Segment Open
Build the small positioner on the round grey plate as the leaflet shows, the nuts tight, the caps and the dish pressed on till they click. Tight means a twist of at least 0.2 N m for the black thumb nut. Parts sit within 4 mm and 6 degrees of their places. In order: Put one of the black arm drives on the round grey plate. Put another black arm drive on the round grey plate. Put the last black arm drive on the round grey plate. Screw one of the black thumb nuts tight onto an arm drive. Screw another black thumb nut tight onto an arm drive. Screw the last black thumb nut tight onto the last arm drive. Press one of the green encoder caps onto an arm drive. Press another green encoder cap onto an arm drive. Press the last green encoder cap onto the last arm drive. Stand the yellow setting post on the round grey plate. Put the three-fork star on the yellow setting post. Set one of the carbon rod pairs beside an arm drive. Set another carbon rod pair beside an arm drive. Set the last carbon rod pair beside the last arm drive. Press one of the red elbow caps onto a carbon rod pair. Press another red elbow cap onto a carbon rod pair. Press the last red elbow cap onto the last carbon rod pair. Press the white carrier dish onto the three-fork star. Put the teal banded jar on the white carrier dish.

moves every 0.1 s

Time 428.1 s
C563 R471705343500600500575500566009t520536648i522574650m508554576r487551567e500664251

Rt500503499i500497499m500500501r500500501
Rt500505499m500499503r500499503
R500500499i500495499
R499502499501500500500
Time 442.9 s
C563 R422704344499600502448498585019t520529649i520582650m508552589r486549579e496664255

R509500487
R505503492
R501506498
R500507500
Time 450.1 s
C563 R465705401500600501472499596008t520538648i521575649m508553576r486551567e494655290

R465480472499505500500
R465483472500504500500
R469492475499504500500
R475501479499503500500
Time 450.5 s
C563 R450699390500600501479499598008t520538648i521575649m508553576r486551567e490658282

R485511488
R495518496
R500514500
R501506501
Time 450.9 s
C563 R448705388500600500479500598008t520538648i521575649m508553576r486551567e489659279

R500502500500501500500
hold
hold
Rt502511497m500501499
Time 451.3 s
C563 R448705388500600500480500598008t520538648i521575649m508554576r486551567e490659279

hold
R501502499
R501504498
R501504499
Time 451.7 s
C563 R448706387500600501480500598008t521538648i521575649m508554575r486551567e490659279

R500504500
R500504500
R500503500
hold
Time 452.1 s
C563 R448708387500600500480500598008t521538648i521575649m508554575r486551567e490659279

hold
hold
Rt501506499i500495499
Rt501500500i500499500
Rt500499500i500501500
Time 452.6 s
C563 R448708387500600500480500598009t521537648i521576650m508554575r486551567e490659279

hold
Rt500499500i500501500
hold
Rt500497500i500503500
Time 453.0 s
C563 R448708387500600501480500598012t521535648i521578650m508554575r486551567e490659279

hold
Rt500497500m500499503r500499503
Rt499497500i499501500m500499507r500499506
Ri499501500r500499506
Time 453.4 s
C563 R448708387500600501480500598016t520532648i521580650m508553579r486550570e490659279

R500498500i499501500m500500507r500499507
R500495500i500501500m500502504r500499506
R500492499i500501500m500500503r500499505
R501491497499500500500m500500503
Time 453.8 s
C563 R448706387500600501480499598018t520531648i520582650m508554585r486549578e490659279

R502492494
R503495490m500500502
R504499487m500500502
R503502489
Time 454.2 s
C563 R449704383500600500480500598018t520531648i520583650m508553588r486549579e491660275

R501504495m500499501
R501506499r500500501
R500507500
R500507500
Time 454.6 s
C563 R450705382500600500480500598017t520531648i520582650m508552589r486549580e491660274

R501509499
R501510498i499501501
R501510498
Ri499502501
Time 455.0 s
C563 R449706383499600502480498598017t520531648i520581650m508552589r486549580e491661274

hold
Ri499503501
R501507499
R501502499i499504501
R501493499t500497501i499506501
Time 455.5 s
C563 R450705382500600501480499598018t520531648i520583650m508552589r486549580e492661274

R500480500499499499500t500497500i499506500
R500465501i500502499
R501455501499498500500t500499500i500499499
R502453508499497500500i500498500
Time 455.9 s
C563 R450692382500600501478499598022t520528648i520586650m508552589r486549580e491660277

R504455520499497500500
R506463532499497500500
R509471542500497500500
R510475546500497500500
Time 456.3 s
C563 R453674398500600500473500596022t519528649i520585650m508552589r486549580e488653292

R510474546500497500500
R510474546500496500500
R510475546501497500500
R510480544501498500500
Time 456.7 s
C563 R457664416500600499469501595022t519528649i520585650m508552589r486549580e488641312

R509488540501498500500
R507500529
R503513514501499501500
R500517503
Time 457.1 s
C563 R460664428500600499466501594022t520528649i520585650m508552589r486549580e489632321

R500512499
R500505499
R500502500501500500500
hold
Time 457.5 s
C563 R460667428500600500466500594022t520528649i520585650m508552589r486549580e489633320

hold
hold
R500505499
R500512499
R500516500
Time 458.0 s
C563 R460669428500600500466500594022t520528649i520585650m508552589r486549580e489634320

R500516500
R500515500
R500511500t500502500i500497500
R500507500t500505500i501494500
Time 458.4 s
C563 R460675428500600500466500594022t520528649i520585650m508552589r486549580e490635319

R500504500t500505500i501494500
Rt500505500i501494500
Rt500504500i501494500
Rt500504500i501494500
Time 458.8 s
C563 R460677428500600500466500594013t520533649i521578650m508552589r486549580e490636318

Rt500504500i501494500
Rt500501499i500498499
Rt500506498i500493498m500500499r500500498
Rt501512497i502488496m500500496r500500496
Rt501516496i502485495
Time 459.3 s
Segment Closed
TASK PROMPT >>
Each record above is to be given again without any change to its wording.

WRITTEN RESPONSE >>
Build the small positioner on the round grey plate as the leaflet shows, the nuts tight, the caps and the dish pressed on till they click. Tight means a twist of at least 0.2 N m for the black thumb nut. Parts sit within 4 mm and 6 degrees of their places. In order: Put one of the black arm drives on the round grey plate. Put another black arm drive on the round grey plate. Put the last black arm drive on the round grey plate. Screw one of the black thumb nuts tight onto an arm drive. Screw another black thumb nut tight onto an arm drive. Screw the last black thumb nut tight onto the last arm drive. Press one of the green encoder caps onto an arm drive. Press another green encoder cap onto an arm drive. Press the last green encoder cap onto the last arm drive. Stand the yellow setting post on the round grey plate. Put the three-fork star on the yellow setting post. Set one of the carbon rod pairs beside an arm drive. Set another carbon rod pair beside an arm drive. Set the last carbon rod pair beside the last arm drive. Press one of the red elbow caps onto a carbon rod pair. Press another red elbow cap onto a carbon rod pair. Press the last red elbow cap onto the last carbon rod pair. Press the white carrier dish onto the three-fork star. Put the teal banded jar on the white carrier dish.

moves every 0.1 s

Time 428.1 s
C563 R471705343500600500575500566009t520536648i522574650m508554576r487551567e500664251

Rt500503499i500497499m500500501r500500501
Rt500505499m500499503r500499503
R500500499i500495499
R499502499501500500500
Time 442.9 s
C563 R422704344499600502448498585019t520529649i520582650m508552589r486549579e496664255

R509500487
R505503492
R501506498
R500507500
Time 450.1 s
C563 R465705401500600501472499596008t520538648i521575649m508553576r486551567e494655290

R465480472499505500500
R465483472500504500500
R469492475499504500500
R475501479499503500500
Time 450.5 s
C563 R450699390500600501479499598008t520538648i521575649m508553576r486551567e490658282

R485511488
R495518496
R500514500
R501506501
Time 450.9 s
C563 R448705388500600500479500598008t520538648i521575649m508553576r486551567e489659279

R500502500500501500500
hold
hold
Rt502511497m500501499
Time 451.3 s
C563 R448705388500600500480500598008t520538648i521575649m508554576r486551567e490659279

hold
R501502499
R501504498
R501504499
Time 451.7 s
C563 R448706387500600501480500598008t521538648i521575649m508554575r486551567e490659279

R500504500
R500504500
R500503500
hold
Time 452.1 s
C563 R448708387500600500480500598008t521538648i521575649m508554575r486551567e490659279

hold
hold
Rt501506499i500495499
Rt501500500i500499500
Rt500499500i500501500
Time 452.6 s
C563 R448708387500600500480500598009t521537648i521576650m508554575r486551567e490659279

hold
Rt500499500i500501500
hold
Rt500497500i500503500
Time 453.0 s
C563 R448708387500600501480500598012t521535648i521578650m508554575r486551567e490659279

hold
Rt500497500m500499503r500499503
Rt499497500i499501500m500499507r500499506
Ri499501500r500499506
Time 453.4 s
C563 R448708387500600501480500598016t520532648i521580650m508553579r486550570e490659279

R500498500i499501500m500500507r500499507
R500495500i500501500m500502504r500499506
R500492499i500501500m500500503r500499505
R501491497499500500500m500500503
Time 453.8 s
C563 R448706387500600501480499598018t520531648i520582650m508554585r486549578e490659279

R502492494
R503495490m500500502
R504499487m500500502
R503502489
Time 454.2 s
C563 R449704383500600500480500598018t520531648i520583650m508553588r486549579e491660275

R501504495m500499501
R501506499r500500501
R500507500
R500507500
Time 454.6 s
C563 R450705382500600500480500598017t520531648i520582650m508552589r486549580e491660274

R501509499
R501510498i499501501
R501510498
Ri499502501
Time 455.0 s
C563 R449706383499600502480498598017t520531648i520581650m508552589r486549580e491661274

hold
Ri499503501
R501507499
R501502499i499504501
R501493499t500497501i499506501
Time 455.5 s
C563 R450705382500600501480499598018t520531648i520583650m508552589r486549580e492661274

R500480500499499499500t500497500i499506500
R500465501i500502499
R501455501499498500500t500499500i500499499
R502453508499497500500i500498500
Time 455.9 s
C563 R450692382500600501478499598022t520528648i520586650m508552589r486549580e491660277

R504455520499497500500
R506463532499497500500
R509471542500497500500
R510475546500497500500
Time 456.3 s
C563 R453674398500600500473500596022t519528649i520585650m508552589r486549580e488653292

R510474546500497500500
R510474546500496500500
R510475546501497500500
R510480544501498500500
Time 456.7 s
C563 R457664416500600499469501595022t519528649i520585650m508552589r486549580e488641312

R509488540501498500500
R507500529
R503513514501499501500
R500517503
Time 457.1 s
C563 R460664428500600499466501594022t520528649i520585650m508552589r486549580e489632321

R500512499
R500505499
R500502500501500500500
hold
Time 457.5 s
C563 R460667428500600500466500594022t520528649i520585650m508552589r486549580e489633320

hold
hold
R500505499
R500512499
R500516500
Time 458.0 s
C563 R460669428500600500466500594022t520528649i520585650m508552589r486549580e489634320

R500516500
R500515500
R500511500t500502500i500497500
R500507500t500505500i501494500
Time 458.4 s
C563 R460675428500600500466500594022t520528649i520585650m508552589r486549580e490635319

R500504500t500505500i501494500
Rt500505500i501494500
Rt500504500i501494500
Rt500504500i501494500
Time 458.8 s
C563 R460677428500600500466500594013t520533649i521578650m508552589r486549580e490636318

Rt500504500i501494500
Rt500501499i500498499
Rt500506498i500493498m500500499r500500498
Rt501512497i502488496m500500496r500500496
Rt501516496i502485495
Time 459.3 s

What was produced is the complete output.